Anthropology and Linguistics: What do languages teach us about the past? Are there universal laws for each human language?

October 24, 2013 |

KNAW Conference on Diversity and Universals in Language, Culture, and Cognitionimages

Recently the Language Diversity: Genesis, Historical Development, and Cognition Program, initiated by Pieter Muysken (Nijmegen), Maarten Mous (Leiden), and John Nerbonne (Groningen) has been funded by the Royal Netherlands Academy of Arts and Sciences (KNAW). The main aim of this program is to link the themes involved in two major research questions that have been formulated by the KNAW, namely the historical question What do languages teach us about the past? and the cognitive question Are there universal laws for each human language? To this purpose three major conferences have been organized, in which we brought and will bring together Dutch and foreign researchers working on language diversity from a historical and a cognitive perspective. In doing so, we hope to strengthen the specialism by broadening the relationships with other disciplines, such as anthropology, archaeology, ethnohistory, cognitive sciences, and genetics.

By further developing the different approaches to diversity, major digital linguistic databases can be used systematically in future research in language diversity. Within the various disciplines of humanities different thoughts exist about the weight of universal aspects of human cognition, language, and culture (universalism) and of aspects specific to a particular people or to a certain tradition (relativism). Broadly speaking, whereas within anthropology relativism dominates, within linguistics opinions are strongly divided, while many cognitive scientists (particularly in
the corner of neurocognition) take a universal position. In the last conference in the series of three, Diversity and Universals in Language, Culture, and Cognition, the various dimensions of this controversy will be highlighted in terms of conceptual frameworks, empirical evidence, and research methodology.

The scientific study of human cognition, language, and culture is far from uniform in terms of centrality of explanations based on universal aspects or not. In this conference we want to study the value of universal explanations in terms of conceptual frameworks, empirical evidence, and research methods. Language research over the last 50 years has been characterized by two apparently contradictory tendencies: on the one hand much research has been carried out from the perspective of cognitive science in the areas of linguistic competence, acquisition, and processing. In this research the unity of the human language capacities, as part of the ‘psychic unity of mankind’, is a central postulate. On the other hand, descriptive and comparative linguists have uncovered considerable differences between the languages of the world, which has greatly stretched our view of the boundaries of human language capacities. The key question is how to reconcile these two tendencies.

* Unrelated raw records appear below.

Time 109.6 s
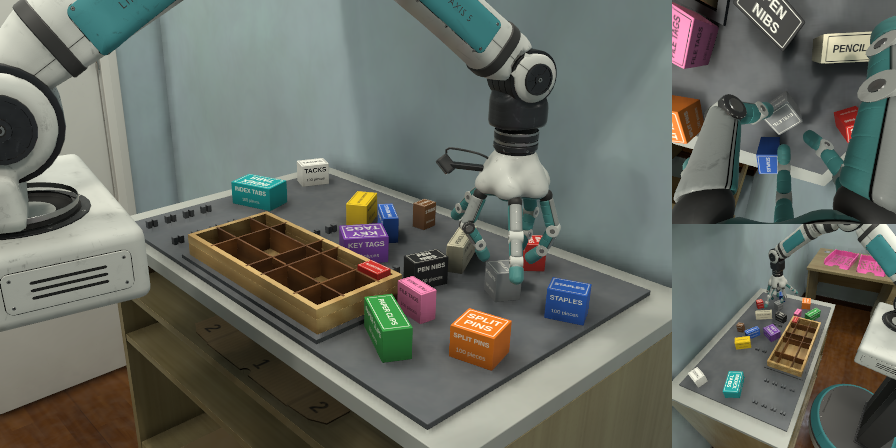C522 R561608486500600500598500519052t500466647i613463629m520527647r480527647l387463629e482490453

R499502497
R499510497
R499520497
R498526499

Questions to be asked include in particular:

1. How are diversity and universals in human behavior perceived and studied in different disciplines?
2. What are the limits of language diversity? What are new insights after decades of grammar writing of hitherto under described languages? In which domains do we still know far too little? Do true universals exist? To what extent do spoken and signed languages have the same properties?
3. Which aspects of our language capacity are responsible for the impressive language diversity? Why are languages so different?
4. Are there differences in language acquisition and in language processing that can be related to structural differences of languages?
5. How does language diversity come about and how does it stabilize? What is the importance of language diversity in evolution?

There is strong tradition in the Netherlands in research in language diversity, in the cognitive basis of languages, and in universal grammar. At this conference we also want to discuss where the future of Dutch linguistics lies, and how to strengthen Dutch research in linguistics in view of these questions and the expectations regarding the main developments in linguistics.